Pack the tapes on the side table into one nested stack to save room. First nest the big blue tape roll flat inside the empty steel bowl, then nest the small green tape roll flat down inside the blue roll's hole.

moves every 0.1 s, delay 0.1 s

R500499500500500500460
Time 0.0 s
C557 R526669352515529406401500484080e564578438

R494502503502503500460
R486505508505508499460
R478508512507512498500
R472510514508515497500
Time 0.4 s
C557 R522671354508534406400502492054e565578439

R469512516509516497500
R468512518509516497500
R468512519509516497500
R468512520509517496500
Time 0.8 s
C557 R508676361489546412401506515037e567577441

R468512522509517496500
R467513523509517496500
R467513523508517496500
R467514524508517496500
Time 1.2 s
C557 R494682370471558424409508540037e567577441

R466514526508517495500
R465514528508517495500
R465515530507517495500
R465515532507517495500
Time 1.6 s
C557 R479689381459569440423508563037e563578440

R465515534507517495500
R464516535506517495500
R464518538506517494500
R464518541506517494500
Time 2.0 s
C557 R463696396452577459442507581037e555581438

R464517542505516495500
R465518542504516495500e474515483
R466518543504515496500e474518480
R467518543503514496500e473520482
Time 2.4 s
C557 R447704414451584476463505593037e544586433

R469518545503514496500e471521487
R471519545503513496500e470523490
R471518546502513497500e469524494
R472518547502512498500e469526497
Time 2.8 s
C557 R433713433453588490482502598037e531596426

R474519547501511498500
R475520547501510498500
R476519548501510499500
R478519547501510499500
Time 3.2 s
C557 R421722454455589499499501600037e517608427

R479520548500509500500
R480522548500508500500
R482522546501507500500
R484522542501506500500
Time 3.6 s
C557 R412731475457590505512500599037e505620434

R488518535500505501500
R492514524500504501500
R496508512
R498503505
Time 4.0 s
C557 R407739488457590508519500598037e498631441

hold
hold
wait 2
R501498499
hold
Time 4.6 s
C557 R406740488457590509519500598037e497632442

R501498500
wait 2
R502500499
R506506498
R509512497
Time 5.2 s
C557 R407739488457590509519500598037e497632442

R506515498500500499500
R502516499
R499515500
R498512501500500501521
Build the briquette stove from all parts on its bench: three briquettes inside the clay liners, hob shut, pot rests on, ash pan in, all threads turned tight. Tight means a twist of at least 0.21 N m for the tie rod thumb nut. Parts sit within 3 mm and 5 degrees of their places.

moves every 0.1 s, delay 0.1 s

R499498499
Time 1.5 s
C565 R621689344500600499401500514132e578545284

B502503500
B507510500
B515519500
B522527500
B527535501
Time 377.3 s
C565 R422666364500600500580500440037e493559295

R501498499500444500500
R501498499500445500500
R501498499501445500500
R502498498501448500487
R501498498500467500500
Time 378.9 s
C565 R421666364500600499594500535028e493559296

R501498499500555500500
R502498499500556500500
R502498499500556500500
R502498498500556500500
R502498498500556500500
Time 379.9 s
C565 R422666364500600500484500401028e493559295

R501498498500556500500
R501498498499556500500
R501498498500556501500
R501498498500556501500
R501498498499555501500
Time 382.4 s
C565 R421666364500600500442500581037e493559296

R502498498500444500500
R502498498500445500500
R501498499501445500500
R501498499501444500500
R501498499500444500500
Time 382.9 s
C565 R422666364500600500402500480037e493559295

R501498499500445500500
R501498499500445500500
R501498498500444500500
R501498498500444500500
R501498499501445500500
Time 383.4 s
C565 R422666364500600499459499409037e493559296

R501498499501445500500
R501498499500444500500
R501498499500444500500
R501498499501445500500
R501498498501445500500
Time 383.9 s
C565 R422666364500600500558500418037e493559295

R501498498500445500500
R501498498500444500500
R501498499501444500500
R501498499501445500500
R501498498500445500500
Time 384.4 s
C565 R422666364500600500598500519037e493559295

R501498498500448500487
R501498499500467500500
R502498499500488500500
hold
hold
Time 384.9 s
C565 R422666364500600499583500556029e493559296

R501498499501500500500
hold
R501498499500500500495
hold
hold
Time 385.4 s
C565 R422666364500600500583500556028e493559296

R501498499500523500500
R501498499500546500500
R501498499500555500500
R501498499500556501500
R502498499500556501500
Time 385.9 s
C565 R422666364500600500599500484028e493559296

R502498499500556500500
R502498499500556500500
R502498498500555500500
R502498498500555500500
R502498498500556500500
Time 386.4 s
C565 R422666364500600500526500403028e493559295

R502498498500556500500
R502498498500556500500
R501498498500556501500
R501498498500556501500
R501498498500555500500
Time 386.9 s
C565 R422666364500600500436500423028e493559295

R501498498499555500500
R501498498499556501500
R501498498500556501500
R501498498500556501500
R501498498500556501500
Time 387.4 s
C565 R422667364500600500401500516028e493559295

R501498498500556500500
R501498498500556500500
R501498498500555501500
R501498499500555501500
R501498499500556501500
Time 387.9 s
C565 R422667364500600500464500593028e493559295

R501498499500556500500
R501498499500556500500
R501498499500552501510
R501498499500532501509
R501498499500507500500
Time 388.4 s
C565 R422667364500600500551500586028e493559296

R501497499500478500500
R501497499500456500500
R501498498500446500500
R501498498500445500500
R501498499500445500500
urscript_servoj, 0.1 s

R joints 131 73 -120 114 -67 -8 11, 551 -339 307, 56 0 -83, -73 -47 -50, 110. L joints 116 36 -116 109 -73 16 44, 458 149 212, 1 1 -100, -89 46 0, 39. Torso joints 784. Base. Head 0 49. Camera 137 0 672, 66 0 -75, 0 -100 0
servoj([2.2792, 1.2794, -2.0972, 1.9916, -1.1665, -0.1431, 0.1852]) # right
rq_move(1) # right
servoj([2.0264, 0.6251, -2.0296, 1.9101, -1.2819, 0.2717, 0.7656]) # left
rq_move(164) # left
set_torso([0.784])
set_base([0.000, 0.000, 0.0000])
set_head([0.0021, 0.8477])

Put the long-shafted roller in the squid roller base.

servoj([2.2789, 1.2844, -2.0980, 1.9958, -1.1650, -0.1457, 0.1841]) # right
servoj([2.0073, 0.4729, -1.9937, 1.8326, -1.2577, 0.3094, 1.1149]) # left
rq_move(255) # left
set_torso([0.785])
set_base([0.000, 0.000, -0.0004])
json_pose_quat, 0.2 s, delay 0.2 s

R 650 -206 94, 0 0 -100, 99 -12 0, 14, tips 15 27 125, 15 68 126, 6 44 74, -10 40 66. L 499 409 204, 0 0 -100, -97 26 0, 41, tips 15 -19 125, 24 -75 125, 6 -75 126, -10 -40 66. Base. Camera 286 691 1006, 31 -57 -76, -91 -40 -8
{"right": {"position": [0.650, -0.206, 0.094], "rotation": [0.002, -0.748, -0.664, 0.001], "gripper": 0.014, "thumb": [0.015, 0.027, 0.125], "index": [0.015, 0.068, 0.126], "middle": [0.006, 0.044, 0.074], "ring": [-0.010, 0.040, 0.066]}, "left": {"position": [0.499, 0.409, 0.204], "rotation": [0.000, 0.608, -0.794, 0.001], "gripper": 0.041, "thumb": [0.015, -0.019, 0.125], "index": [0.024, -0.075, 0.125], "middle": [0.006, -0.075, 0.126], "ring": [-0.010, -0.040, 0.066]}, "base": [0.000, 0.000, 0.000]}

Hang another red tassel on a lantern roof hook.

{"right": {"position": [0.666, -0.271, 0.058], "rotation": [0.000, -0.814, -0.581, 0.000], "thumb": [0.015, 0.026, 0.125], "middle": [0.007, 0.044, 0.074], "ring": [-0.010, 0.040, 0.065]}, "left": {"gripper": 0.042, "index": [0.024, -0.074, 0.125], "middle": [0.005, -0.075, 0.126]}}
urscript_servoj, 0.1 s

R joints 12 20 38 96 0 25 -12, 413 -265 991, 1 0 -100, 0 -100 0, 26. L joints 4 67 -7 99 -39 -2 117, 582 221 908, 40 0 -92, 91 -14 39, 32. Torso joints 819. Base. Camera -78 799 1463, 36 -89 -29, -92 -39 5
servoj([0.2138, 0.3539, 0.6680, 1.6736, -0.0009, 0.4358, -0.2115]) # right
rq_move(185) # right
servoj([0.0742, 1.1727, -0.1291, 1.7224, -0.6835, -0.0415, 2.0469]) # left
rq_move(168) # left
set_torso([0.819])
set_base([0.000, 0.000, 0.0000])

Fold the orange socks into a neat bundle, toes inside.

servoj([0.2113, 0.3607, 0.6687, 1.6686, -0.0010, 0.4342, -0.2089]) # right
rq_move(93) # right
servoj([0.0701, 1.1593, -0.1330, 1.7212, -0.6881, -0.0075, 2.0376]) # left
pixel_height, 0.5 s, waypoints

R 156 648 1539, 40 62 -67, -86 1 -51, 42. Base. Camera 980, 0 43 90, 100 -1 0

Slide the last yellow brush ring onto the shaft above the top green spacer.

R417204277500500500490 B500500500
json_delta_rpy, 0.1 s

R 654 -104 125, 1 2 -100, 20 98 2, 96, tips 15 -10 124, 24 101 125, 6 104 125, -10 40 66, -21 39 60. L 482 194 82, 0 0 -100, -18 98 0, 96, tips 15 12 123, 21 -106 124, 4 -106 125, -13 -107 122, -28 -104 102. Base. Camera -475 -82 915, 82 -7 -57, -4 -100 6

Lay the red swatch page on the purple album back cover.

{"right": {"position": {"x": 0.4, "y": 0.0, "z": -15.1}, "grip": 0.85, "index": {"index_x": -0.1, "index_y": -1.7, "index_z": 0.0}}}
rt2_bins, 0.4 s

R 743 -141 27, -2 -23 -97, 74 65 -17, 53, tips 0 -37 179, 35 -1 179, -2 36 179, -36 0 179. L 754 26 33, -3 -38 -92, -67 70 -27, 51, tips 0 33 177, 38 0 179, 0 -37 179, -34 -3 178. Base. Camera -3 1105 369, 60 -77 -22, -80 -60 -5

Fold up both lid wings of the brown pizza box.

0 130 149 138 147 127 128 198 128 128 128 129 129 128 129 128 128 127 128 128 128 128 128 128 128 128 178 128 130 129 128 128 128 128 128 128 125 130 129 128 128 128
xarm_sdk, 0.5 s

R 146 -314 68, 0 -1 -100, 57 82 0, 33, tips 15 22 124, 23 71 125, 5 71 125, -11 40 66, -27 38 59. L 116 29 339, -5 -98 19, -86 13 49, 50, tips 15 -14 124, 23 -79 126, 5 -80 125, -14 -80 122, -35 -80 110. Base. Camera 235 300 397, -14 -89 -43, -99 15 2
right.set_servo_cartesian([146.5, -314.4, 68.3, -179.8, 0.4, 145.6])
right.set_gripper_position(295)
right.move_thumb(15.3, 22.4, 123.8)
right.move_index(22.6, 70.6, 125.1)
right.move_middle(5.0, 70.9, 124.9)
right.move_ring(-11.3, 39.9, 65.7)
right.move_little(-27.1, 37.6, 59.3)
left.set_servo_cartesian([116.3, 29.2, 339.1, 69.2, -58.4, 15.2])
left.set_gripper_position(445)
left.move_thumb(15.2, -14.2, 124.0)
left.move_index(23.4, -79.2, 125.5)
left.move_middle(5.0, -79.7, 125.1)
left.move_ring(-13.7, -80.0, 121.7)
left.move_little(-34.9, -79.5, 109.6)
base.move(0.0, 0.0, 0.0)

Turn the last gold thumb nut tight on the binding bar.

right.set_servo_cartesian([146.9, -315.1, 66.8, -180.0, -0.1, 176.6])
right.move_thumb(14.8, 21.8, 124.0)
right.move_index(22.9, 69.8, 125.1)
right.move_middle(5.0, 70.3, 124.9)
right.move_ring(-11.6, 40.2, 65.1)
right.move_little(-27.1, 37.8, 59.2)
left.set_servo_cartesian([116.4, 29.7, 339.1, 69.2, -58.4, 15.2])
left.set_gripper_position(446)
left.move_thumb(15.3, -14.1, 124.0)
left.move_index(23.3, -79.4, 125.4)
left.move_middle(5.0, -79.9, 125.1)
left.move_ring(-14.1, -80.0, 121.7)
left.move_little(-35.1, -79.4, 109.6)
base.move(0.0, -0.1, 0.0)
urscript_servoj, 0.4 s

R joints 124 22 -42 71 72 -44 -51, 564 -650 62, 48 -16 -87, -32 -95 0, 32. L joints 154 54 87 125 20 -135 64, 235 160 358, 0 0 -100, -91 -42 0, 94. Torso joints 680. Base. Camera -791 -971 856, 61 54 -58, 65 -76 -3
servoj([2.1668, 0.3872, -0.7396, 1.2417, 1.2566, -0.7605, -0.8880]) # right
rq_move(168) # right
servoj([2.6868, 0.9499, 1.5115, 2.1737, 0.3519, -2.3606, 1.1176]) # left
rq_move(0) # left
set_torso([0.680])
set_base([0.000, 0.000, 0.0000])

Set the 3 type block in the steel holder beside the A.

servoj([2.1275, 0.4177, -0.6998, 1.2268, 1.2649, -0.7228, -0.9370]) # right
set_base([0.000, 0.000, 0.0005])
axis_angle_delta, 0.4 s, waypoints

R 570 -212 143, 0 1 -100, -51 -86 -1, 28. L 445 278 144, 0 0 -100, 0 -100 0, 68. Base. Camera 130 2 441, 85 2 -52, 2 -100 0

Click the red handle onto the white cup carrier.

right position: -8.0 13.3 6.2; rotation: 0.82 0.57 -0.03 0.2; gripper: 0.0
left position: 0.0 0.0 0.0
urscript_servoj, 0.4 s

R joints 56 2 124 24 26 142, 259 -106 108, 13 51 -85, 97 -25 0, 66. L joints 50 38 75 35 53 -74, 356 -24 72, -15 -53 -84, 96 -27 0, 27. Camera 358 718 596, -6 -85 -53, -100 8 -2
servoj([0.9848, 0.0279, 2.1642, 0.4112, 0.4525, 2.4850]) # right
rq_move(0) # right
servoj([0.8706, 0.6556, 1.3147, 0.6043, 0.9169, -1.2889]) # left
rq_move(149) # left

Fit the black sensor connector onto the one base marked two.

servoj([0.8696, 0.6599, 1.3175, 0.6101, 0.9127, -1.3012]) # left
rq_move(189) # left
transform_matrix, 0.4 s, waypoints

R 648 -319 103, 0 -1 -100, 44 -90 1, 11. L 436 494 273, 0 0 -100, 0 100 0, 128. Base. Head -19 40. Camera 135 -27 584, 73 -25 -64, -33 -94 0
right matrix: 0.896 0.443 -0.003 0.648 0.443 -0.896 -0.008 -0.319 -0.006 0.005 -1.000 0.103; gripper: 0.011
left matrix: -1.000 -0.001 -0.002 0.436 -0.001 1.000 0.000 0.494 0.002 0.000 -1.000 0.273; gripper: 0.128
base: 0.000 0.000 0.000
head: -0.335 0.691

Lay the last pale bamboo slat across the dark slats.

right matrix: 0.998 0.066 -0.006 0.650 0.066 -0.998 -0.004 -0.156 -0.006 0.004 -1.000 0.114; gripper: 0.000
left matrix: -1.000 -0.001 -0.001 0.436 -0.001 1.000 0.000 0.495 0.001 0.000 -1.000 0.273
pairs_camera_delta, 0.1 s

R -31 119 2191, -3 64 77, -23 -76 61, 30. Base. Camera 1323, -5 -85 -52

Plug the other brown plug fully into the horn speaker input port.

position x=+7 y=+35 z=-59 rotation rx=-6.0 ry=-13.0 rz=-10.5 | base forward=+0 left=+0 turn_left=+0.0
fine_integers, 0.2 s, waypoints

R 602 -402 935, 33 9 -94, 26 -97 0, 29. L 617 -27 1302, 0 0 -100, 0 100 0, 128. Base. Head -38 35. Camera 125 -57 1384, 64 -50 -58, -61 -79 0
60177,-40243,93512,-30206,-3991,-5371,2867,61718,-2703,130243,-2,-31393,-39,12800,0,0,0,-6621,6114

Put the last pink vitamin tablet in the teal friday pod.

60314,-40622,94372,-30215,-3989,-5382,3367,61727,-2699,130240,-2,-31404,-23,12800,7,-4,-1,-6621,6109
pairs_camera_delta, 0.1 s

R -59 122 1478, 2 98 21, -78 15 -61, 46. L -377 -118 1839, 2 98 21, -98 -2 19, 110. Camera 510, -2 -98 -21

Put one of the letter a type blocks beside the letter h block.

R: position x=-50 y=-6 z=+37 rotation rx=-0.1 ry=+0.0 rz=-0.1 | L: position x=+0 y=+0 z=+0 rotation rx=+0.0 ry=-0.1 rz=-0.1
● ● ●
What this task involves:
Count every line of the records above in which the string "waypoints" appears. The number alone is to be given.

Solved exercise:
4